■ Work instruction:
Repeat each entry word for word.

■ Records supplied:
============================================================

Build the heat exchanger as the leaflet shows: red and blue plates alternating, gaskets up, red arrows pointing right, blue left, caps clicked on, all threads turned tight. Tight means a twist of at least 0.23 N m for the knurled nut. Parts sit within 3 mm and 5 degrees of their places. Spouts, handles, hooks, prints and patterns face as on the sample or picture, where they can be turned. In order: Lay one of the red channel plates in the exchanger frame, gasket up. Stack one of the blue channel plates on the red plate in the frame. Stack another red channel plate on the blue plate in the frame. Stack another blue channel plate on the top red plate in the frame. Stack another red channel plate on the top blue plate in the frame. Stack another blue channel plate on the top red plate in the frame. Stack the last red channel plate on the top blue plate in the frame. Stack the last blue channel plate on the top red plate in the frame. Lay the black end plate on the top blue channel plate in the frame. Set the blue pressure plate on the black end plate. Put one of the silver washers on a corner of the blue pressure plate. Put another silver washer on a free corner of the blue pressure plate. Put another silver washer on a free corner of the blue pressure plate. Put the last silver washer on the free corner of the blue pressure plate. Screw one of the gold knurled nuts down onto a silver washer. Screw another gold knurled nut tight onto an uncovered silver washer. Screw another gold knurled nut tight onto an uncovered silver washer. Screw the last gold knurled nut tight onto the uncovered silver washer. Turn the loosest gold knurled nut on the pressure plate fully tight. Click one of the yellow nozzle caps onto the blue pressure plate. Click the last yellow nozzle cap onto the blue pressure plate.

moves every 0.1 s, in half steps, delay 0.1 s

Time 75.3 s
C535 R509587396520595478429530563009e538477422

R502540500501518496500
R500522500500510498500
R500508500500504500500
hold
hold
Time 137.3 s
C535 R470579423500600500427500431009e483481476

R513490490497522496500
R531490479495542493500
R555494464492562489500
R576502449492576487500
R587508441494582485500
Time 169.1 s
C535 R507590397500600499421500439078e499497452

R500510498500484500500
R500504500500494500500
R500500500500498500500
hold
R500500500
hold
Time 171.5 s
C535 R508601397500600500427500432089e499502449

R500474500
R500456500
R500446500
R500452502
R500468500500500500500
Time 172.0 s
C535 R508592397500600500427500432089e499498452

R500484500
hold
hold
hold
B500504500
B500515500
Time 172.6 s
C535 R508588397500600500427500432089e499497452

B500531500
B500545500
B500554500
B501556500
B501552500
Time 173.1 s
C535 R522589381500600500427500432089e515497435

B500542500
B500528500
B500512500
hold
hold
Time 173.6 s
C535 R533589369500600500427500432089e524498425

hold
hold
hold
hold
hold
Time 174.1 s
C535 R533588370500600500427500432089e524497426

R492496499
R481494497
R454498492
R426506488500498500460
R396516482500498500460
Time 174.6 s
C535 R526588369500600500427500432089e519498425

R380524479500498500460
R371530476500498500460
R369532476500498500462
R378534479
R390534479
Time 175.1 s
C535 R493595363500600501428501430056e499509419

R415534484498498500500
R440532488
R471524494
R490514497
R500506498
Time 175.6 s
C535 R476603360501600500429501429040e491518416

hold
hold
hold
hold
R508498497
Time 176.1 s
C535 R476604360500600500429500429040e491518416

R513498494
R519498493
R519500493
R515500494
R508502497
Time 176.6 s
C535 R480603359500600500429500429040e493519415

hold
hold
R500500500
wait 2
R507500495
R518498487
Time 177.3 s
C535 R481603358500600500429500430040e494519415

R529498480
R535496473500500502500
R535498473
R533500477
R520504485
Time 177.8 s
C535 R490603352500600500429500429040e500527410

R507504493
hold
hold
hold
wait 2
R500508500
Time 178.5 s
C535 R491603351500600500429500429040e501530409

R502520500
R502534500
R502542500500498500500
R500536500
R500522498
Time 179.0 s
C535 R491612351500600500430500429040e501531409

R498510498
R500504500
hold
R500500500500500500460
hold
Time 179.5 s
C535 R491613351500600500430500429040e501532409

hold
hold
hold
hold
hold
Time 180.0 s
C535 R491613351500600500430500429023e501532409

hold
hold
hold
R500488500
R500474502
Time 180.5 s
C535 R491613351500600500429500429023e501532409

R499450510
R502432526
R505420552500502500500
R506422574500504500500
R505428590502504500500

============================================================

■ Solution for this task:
Build the heat exchanger as the leaflet shows: red and blue plates alternating, gaskets up, red arrows pointing right, blue left, caps clicked on, all threads turned tight. Tight means a twist of at least 0.23 N m for the knurled nut. Parts sit within 3 mm and 5 degrees of their places. Spouts, handles, hooks, prints and patterns face as on the sample or picture, where they can be turned. In order: Lay one of the red channel plates in the exchanger frame, gasket up. Stack one of the blue channel plates on the red plate in the frame. Stack another red channel plate on the blue plate in the frame. Stack another blue channel plate on the top red plate in the frame. Stack another red channel plate on the top blue plate in the frame. Stack another blue channel plate on the top red plate in the frame. Stack the last red channel plate on the top blue plate in the frame. Stack the last blue channel plate on the top red plate in the frame. Lay the black end plate on the top blue channel plate in the frame. Set the blue pressure plate on the black end plate. Put one of the silver washers on a corner of the blue pressure plate. Put another silver washer on a free corner of the blue pressure plate. Put another silver washer on a free corner of the blue pressure plate. Put the last silver washer on the free corner of the blue pressure plate. Screw one of the gold knurled nuts down onto a silver washer. Screw another gold knurled nut tight onto an uncovered silver washer. Screw another gold knurled nut tight onto an uncovered silver washer. Screw the last gold knurled nut tight onto the uncovered silver washer. Turn the loosest gold knurled nut on the pressure plate fully tight. Click one of the yellow nozzle caps onto the blue pressure plate. Click the last yellow nozzle cap onto the blue pressure plate.

moves every 0.1 s, in half steps, delay 0.1 s

Time 75.3 s
C535 R509587396520595478429530563009e538477422

R502540500501518496500
R500522500500510498500
R500508500500504500500
hold
hold
Time 137.3 s
C535 R470579423500600500427500431009e483481476

R513490490497522496500
R531490479495542493500
R555494464492562489500
R576502449492576487500
R587508441494582485500
Time 169.1 s
C535 R507590397500600499421500439078e499497452

R500510498500484500500
R500504500500494500500
R500500500500498500500
hold
R500500500
hold
Time 171.5 s
C535 R508601397500600500427500432089e499502449

R500474500
R500456500
R500446500
R500452502
R500468500500500500500
Time 172.0 s
C535 R508592397500600500427500432089e499498452

R500484500
hold
hold
hold
B500504500
B500515500
Time 172.6 s
C535 R508588397500600500427500432089e499497452

B500531500
B500545500
B500554500
B501556500
B501552500
Time 173.1 s
C535 R522589381500600500427500432089e515497435

B500542500
B500528500
B500512500
hold
hold
Time 173.6 s
C535 R533589369500600500427500432089e524498425

hold
hold
hold
hold
hold
Time 174.1 s
C535 R533588370500600500427500432089e524497426

R492496499
R481494497
R454498492
R426506488500498500460
R396516482500498500460
Time 174.6 s
C535 R526588369500600500427500432089e519498425

R380524479500498500460
R371530476500498500460
R369532476500498500462
R378534479
R390534479
Time 175.1 s
C535 R493595363500600501428501430056e499509419

R415534484498498500500
R440532488
R471524494
R490514497
R500506498
Time 175.6 s
C535 R476603360501600500429501429040e491518416

hold
hold
hold
hold
R508498497
Time 176.1 s
C535 R476604360500600500429500429040e491518416

R513498494
R519498493
R519500493
R515500494
R508502497
Time 176.6 s
C535 R480603359500600500429500429040e493519415

hold
hold
R500500500
wait 2
R507500495
R518498487
Time 177.3 s
C535 R481603358500600500429500430040e494519415

R529498480
R535496473500500502500
R535498473
R533500477
R520504485
Time 177.8 s
C535 R490603352500600500429500429040e500527410

R507504493
hold
hold
hold
wait 2
R500508500
Time 178.5 s
C535 R491603351500600500429500429040e501530409

R502520500
R502534500
R502542500500498500500
R500536500
R500522498
Time 179.0 s
C535 R491612351500600500430500429040e501531409

R498510498
R500504500
hold
R500500500500500500460
hold
Time 179.5 s
C535 R491613351500600500430500429040e501532409

hold
hold
hold
hold
hold
Time 180.0 s
C535 R491613351500600500430500429023e501532409

hold
hold
hold
R500488500
R500474502
Time 180.5 s
C535 R491613351500600500429500429023e501532409

R499450510
R502432526
R505420552500502500500
R506422574500504500500
R505428590502504500500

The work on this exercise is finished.